This alone doesn't imply that the limit we're dealing with is $0$, but now it will be much easier to prove that it is.
Let $\varepsilon>0$, and WLOG I'll assume that $\varepsilon < \pi$. If we choose $a$ such that $0<a<\dfrac{\varepsilon}{2}$, and $N\in\mathbb{N}$ which verifies $$n\geq N\implies \Bigg|\int_{a}^{\dfrac{\pi}{2}}\cos(t)^{n}dt\Bigg|=\int_{a}^{\dfrac{\pi}{2}}\cos(t)^{n}dt<\dfrac{\varepsilon}{2}$$ we have that, given $n\in\mathbb{N}, n\geq N$,
$$\Bigg|\int_{0}^{\dfrac{\pi}{2}}\cos(t)^{n}dt\Bigg|=\int_{0}^{\dfrac{\pi}{2}}\cos(t)^{n}dt=\int_{0}^{a}\cos(t)^{n}dt+\int_{a}^{\dfrac{\pi}{2}}\cos(t)^{n}dt\leq \int_{0}^{a}1dt+\int_{a}^{\dfrac{\pi}{2}}\cos(t)^{n}dt=a+\int_{a}^{\dfrac{\pi}{2}}\cos(t)^{n}dt<\dfrac{\varepsilon}{2}+\dfrac{\varepsilon}{2}=\varepsilon$$
So we can conclude that $$\lim_{n\to\infty}\int_{0}^{\dfrac{\pi}{2}}\cos(t)^{n}dt=0$$
On
Let $I_n=\int_0^{\pi/2}(\cos x)^ndx.$
For $x\in [0,\pi/2]$ we have $0\leq (\cos x)^{n+1}\leq (\cos x)^n\leq 1.$ So $0\leq I_{n+1}\leq I_n\leq \pi/2.$.... So $$L=\lim_{n\to \infty}I_n$$ exists and is not negative.

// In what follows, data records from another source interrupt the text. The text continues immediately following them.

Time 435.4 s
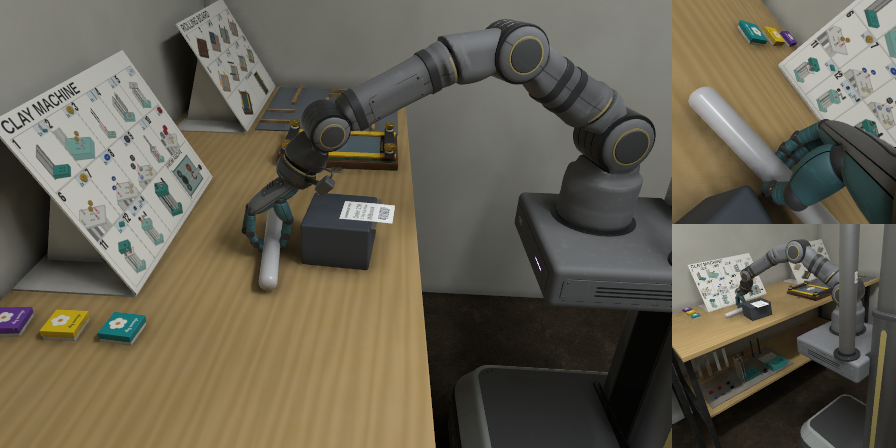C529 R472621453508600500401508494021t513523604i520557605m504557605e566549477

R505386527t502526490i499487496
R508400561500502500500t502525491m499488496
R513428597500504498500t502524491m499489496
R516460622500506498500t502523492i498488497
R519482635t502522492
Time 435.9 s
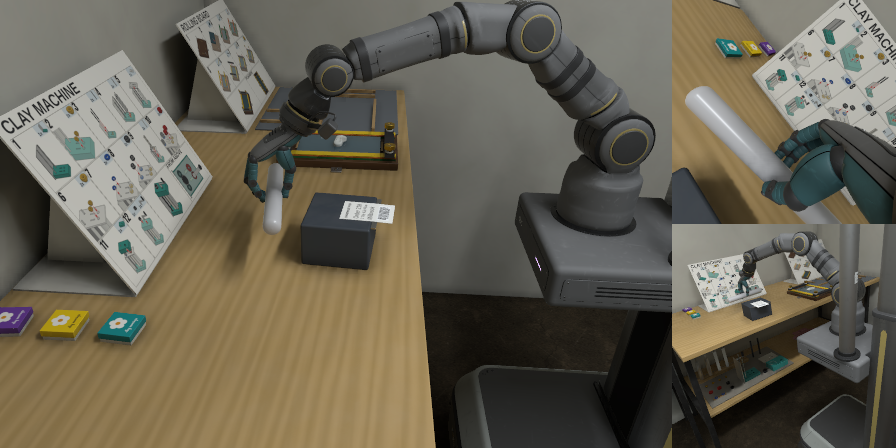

For $k\geq 1$ we have $$I_n=\int_0^{\pi/2k}(\cos x)^ndx +\int_{\pi/2k}^{\pi/2}(\cos x)^ndx\leq$$ $$\leq \int_0^{\pi/2k}(1)^ndx+\int_{\pi/2k}^{\pi/2}(\cos \pi/2k)^ndx=$$ $$=\pi/2k+(\pi/2-\pi/2k)(\cos \pi/2k)^n.$$ In this last expression, keeping $k$ fixed and letting $n \to \infty,$ we have $(\cos \pi/2k)^n\to 0.$ Therefore $$L\leq \pi/2k +(\pi/2-\pi/2k)(0)=\pi /2k.$$ That is, $$\forall k\geq 1\;(0\leq L\leq \pi/2k).$$ So $L=0.$
HINT: $\forall\varepsilon>0 \exists\delta>0: \cos x<1-\varepsilon$ on $(\delta,\pi/2]$ and $\delta$ decreases to $0$ when $\varepsilon$ tends to $0$.